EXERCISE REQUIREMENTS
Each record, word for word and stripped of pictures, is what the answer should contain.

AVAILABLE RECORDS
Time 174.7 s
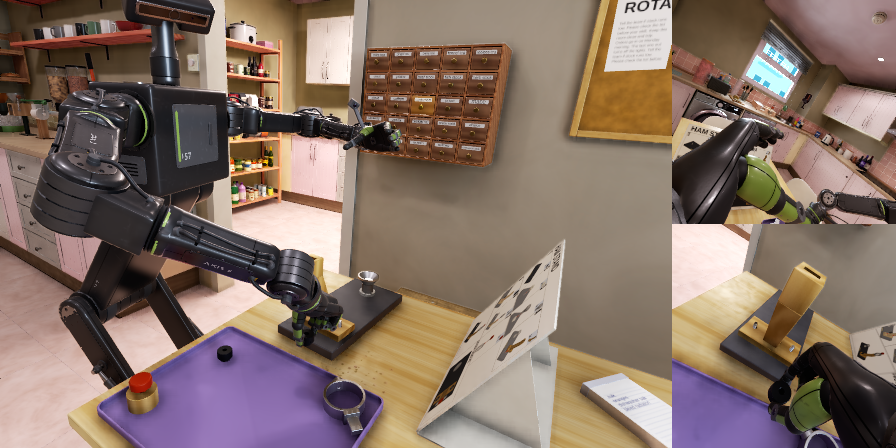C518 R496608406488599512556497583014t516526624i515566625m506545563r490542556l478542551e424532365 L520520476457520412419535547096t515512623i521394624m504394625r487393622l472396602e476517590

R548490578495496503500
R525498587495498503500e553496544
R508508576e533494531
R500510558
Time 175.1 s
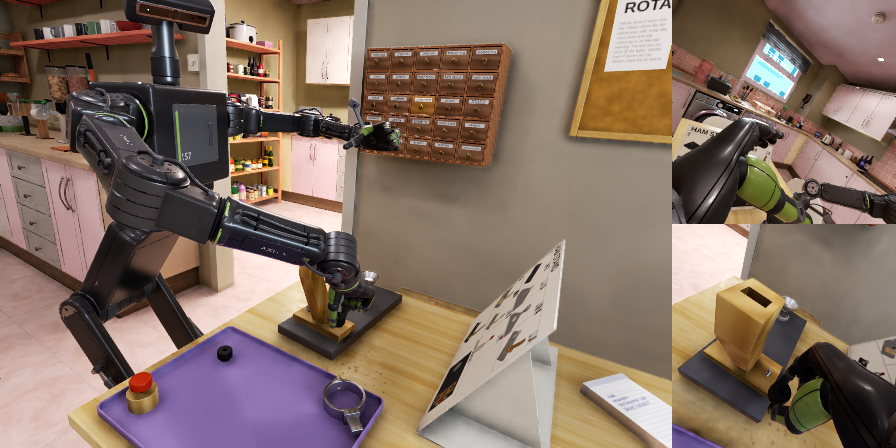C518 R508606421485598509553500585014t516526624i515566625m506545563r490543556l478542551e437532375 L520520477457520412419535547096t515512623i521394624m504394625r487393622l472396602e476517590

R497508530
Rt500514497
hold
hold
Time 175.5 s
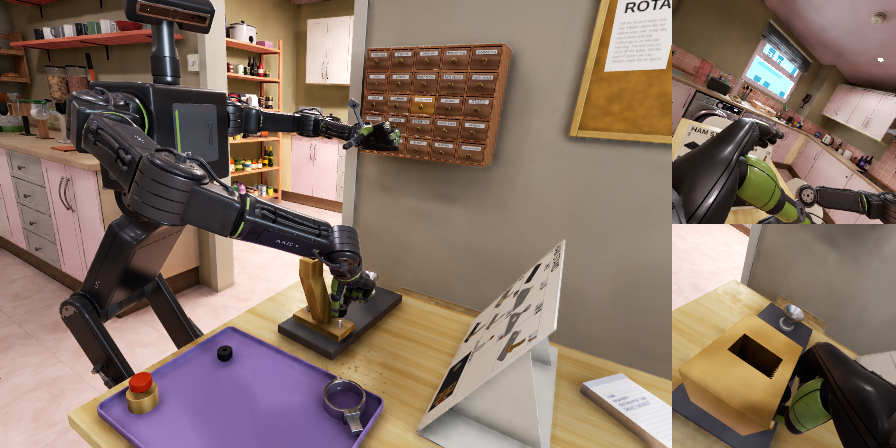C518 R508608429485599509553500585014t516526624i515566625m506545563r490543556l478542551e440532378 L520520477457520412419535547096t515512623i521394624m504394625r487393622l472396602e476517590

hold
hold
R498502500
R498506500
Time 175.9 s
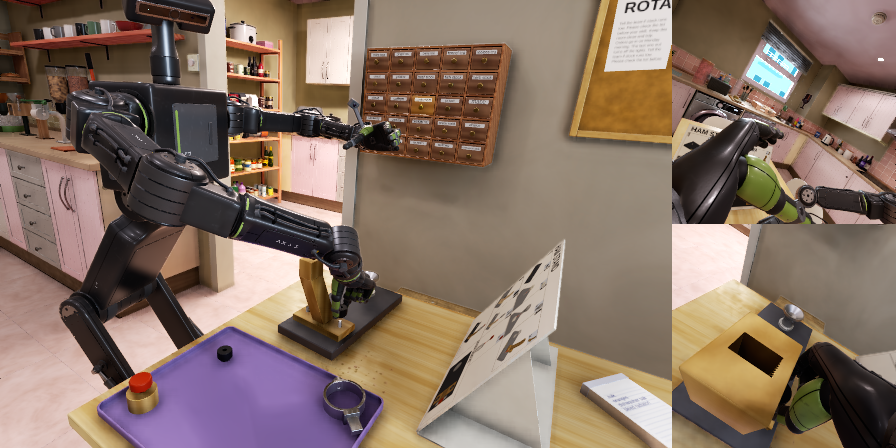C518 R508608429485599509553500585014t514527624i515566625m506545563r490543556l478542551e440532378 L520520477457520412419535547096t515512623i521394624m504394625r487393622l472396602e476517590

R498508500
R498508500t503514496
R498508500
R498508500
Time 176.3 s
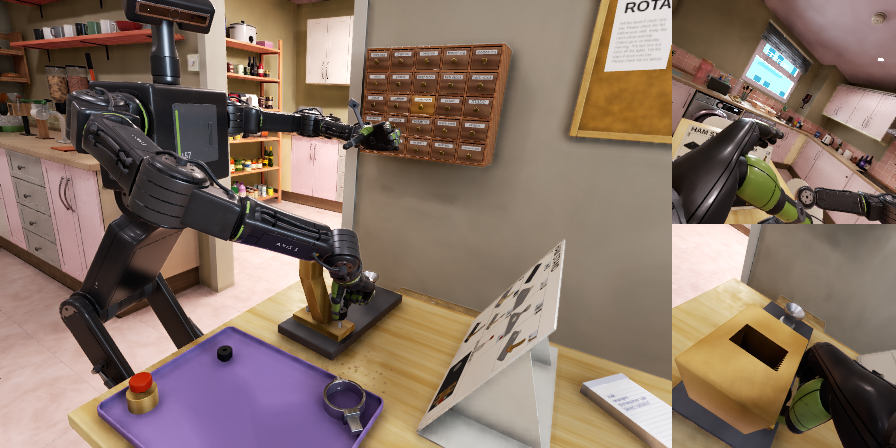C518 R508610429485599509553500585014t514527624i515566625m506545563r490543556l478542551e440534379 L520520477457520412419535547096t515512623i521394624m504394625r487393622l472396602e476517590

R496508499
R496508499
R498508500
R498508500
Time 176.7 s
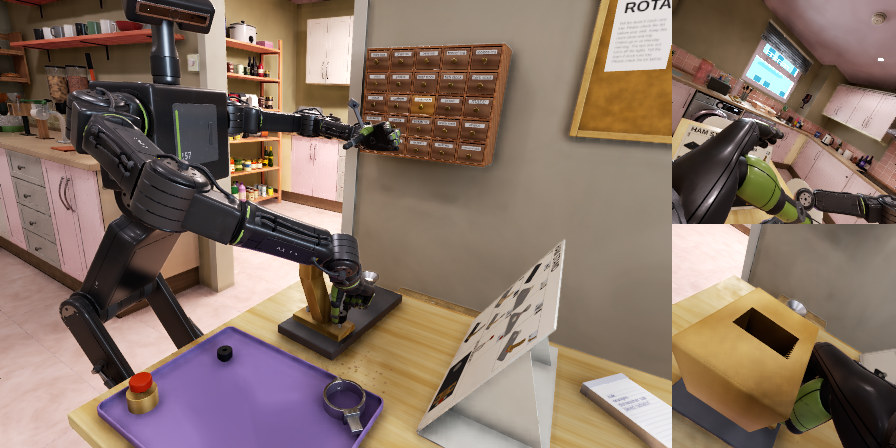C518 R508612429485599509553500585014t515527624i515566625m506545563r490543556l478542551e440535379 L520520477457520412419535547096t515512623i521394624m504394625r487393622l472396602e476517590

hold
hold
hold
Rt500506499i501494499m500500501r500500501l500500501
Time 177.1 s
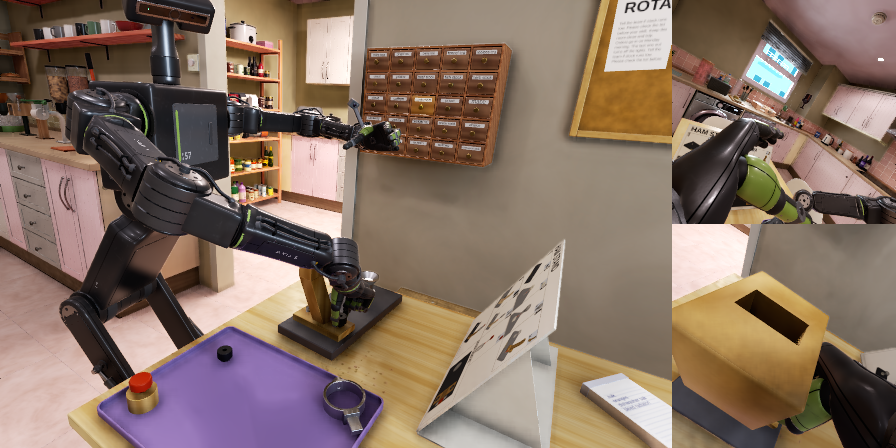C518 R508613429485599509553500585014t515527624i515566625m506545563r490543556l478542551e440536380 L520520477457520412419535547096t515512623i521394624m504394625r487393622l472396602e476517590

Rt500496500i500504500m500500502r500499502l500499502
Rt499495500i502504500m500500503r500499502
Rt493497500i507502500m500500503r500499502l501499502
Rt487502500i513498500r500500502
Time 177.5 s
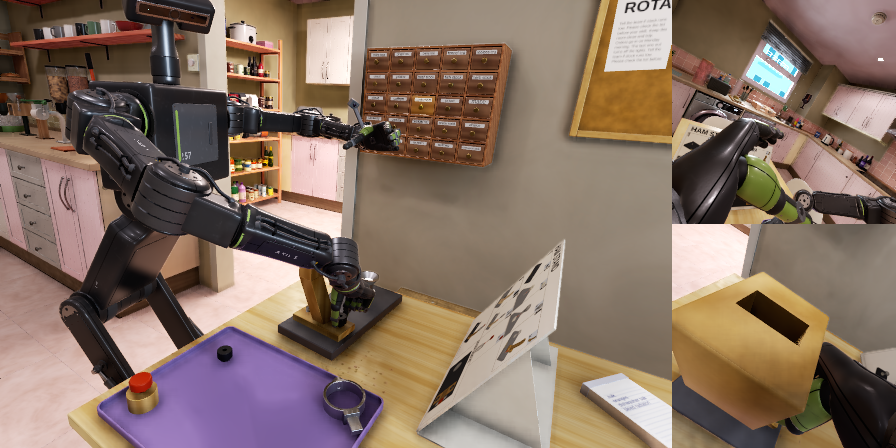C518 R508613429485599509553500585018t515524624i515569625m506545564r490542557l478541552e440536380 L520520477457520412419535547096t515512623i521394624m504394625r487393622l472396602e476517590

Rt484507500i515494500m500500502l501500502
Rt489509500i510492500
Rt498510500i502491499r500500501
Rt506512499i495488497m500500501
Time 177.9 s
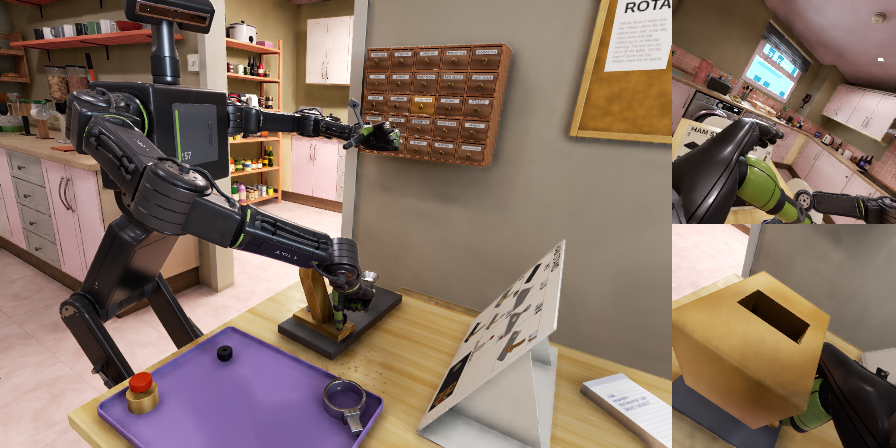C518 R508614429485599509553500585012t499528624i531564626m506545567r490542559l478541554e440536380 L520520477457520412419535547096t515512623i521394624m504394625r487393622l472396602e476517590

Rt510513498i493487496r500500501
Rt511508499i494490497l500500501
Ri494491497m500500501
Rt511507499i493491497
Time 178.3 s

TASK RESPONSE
Time 174.7 s
C518 R496608406488599512556497583014t516526624i515566625m506545563r490542556l478542551e424532365 L520520476457520412419535547096t515512623i521394624m504394625r487393622l472396602e476517590

R548490578495496503500
R525498587495498503500e553496544
R508508576e533494531
R500510558
Time 175.1 s
C518 R508606421485598509553500585014t516526624i515566625m506545563r490543556l478542551e437532375 L520520477457520412419535547096t515512623i521394624m504394625r487393622l472396602e476517590

R497508530
Rt500514497
hold
hold
Time 175.5 s
C518 R508608429485599509553500585014t516526624i515566625m506545563r490543556l478542551e440532378 L520520477457520412419535547096t515512623i521394624m504394625r487393622l472396602e476517590

hold
hold
R498502500
R498506500
Time 175.9 s
C518 R508608429485599509553500585014t514527624i515566625m506545563r490543556l478542551e440532378 L520520477457520412419535547096t515512623i521394624m504394625r487393622l472396602e476517590

R498508500
R498508500t503514496
R498508500
R498508500
Time 176.3 s
C518 R508610429485599509553500585014t514527624i515566625m506545563r490543556l478542551e440534379 L520520477457520412419535547096t515512623i521394624m504394625r487393622l472396602e476517590

R496508499
R496508499
R498508500
R498508500
Time 176.7 s
C518 R508612429485599509553500585014t515527624i515566625m506545563r490543556l478542551e440535379 L520520477457520412419535547096t515512623i521394624m504394625r487393622l472396602e476517590

hold
hold
hold
Rt500506499i501494499m500500501r500500501l500500501
Time 177.1 s
C518 R508613429485599509553500585014t515527624i515566625m506545563r490543556l478542551e440536380 L520520477457520412419535547096t515512623i521394624m504394625r487393622l472396602e476517590

Rt500496500i500504500m500500502r500499502l500499502
Rt499495500i502504500m500500503r500499502
Rt493497500i507502500m500500503r500499502l501499502
Rt487502500i513498500r500500502
Time 177.5 s
C518 R508613429485599509553500585018t515524624i515569625m506545564r490542557l478541552e440536380 L520520477457520412419535547096t515512623i521394624m504394625r487393622l472396602e476517590

Rt484507500i515494500m500500502l501500502
Rt489509500i510492500
Rt498510500i502491499r500500501
Rt506512499i495488497m500500501
Time 177.9 s
C518 R508614429485599509553500585012t499528624i531564626m506545567r490542559l478541554e440536380 L520520477457520412419535547096t515512623i521394624m504394625r487393622l472396602e476517590

Rt510513498i493487496r500500501
Rt511508499i494490497l500500501
Ri494491497m500500501
Rt511507499i493491497
Time 178.3 s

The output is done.